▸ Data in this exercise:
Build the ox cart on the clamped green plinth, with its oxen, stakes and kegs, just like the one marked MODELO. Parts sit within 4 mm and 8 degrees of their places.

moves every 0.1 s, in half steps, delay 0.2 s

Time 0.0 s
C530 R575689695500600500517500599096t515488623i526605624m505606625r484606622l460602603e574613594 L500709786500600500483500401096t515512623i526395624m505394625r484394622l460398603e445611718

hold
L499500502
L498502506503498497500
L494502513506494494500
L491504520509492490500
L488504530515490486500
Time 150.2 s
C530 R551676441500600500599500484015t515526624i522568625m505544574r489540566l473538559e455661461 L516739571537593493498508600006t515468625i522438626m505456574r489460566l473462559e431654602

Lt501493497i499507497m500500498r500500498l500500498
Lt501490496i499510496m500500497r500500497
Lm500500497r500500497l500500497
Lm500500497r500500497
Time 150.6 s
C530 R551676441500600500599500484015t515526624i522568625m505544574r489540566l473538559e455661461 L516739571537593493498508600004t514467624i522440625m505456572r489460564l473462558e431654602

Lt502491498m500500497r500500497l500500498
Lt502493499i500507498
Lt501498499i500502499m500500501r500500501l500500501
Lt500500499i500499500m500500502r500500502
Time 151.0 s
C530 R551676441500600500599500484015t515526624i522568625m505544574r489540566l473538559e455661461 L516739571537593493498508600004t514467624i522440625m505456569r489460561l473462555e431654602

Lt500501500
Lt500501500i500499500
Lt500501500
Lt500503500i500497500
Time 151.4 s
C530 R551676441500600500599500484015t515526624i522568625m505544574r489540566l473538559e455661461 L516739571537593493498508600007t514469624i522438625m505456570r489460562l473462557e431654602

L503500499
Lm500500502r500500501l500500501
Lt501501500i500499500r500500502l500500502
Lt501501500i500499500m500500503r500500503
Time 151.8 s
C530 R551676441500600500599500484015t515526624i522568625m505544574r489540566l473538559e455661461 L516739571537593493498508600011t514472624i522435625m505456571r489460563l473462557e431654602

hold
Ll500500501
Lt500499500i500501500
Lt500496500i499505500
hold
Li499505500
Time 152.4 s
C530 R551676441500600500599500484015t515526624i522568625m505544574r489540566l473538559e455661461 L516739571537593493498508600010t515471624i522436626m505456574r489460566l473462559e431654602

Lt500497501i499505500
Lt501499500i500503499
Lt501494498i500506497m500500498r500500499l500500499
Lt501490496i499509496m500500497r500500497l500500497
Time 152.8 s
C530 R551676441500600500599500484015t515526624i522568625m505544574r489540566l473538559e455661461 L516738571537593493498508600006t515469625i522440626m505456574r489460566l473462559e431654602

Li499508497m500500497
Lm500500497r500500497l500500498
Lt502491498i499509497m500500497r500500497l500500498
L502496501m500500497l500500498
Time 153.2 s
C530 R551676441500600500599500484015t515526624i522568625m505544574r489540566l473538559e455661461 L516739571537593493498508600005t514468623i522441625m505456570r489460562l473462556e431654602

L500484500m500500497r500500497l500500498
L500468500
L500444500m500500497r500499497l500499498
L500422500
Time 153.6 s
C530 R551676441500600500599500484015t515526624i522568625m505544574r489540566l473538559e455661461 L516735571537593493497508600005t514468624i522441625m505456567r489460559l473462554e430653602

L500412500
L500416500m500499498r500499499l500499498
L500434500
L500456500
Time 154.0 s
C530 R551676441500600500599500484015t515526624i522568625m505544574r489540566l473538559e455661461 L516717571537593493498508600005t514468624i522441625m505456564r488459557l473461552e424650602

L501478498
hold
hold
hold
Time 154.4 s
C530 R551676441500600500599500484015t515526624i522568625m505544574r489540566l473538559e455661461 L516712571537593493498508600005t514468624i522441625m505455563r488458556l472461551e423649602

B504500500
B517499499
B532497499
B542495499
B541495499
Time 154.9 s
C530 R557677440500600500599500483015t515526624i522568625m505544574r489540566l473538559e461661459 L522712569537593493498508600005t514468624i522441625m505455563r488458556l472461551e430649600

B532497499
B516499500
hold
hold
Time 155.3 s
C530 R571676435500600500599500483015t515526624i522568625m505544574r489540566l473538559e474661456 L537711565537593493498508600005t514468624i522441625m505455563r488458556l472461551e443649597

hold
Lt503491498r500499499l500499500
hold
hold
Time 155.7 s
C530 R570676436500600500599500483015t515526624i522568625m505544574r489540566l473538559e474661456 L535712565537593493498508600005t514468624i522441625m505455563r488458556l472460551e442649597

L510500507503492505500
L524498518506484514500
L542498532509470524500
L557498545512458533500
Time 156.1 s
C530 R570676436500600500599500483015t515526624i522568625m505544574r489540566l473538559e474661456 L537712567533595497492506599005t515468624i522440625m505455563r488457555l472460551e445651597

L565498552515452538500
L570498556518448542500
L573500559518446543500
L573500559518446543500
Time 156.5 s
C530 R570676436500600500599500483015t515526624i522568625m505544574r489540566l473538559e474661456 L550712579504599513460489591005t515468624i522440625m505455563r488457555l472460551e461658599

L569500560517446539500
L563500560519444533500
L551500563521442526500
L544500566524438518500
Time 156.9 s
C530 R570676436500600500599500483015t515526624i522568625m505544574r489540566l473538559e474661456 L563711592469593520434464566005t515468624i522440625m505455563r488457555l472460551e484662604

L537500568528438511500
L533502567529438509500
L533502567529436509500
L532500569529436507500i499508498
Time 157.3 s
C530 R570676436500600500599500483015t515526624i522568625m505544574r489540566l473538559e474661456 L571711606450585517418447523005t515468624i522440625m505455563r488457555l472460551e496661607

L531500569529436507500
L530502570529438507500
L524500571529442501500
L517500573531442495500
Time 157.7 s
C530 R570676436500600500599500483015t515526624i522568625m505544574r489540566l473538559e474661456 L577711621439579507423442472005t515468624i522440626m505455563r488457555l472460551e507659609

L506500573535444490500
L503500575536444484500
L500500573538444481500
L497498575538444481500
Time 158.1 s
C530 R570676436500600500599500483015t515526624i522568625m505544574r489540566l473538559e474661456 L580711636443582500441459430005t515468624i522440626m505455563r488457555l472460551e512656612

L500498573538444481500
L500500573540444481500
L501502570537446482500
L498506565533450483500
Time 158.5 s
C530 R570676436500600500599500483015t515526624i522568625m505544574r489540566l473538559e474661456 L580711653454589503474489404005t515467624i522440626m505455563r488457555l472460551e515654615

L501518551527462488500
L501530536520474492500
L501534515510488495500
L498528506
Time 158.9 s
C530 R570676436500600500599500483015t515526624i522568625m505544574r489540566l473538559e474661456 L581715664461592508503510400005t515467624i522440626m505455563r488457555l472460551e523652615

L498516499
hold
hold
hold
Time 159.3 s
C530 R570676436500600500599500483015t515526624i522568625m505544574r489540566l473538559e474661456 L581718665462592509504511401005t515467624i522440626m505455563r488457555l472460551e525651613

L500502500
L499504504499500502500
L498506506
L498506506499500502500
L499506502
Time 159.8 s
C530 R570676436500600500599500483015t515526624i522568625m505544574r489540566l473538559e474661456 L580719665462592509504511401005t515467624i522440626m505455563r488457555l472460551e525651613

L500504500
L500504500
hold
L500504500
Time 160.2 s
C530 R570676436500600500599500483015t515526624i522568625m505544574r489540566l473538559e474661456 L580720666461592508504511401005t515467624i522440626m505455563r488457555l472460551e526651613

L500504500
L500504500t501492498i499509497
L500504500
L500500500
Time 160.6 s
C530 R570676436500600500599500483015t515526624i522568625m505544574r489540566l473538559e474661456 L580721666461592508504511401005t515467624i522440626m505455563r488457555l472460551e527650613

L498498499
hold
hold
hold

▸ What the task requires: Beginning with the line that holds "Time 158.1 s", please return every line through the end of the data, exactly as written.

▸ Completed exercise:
Time 158.1 s
C530 R570676436500600500599500483015t515526624i522568625m505544574r489540566l473538559e474661456 L580711636443582500441459430005t515468624i522440626m505455563r488457555l472460551e512656612

L500498573538444481500
L500500573540444481500
L501502570537446482500
L498506565533450483500
Time 158.5 s
C530 R570676436500600500599500483015t515526624i522568625m505544574r489540566l473538559e474661456 L580711653454589503474489404005t515467624i522440626m505455563r488457555l472460551e515654615

L501518551527462488500
L501530536520474492500
L501534515510488495500
L498528506
Time 158.9 s
C530 R570676436500600500599500483015t515526624i522568625m505544574r489540566l473538559e474661456 L581715664461592508503510400005t515467624i522440626m505455563r488457555l472460551e523652615

L498516499
hold
hold
hold
Time 159.3 s
C530 R570676436500600500599500483015t515526624i522568625m505544574r489540566l473538559e474661456 L581718665462592509504511401005t515467624i522440626m505455563r488457555l472460551e525651613

L500502500
L499504504499500502500
L498506506
L498506506499500502500
L499506502
Time 159.8 s
C530 R570676436500600500599500483015t515526624i522568625m505544574r489540566l473538559e474661456 L580719665462592509504511401005t515467624i522440626m505455563r488457555l472460551e525651613

L500504500
L500504500
hold
L500504500
Time 160.2 s
C530 R570676436500600500599500483015t515526624i522568625m505544574r489540566l473538559e474661456 L580720666461592508504511401005t515467624i522440626m505455563r488457555l472460551e526651613

L500504500
L500504500t501492498i499509497
L500504500
L500500500
Time 160.6 s
C530 R570676436500600500599500483015t515526624i522568625m505544574r489540566l473538559e474661456 L580721666461592508504511401005t515467624i522440626m505455563r488457555l472460551e527650613

L498498499
hold
hold
hold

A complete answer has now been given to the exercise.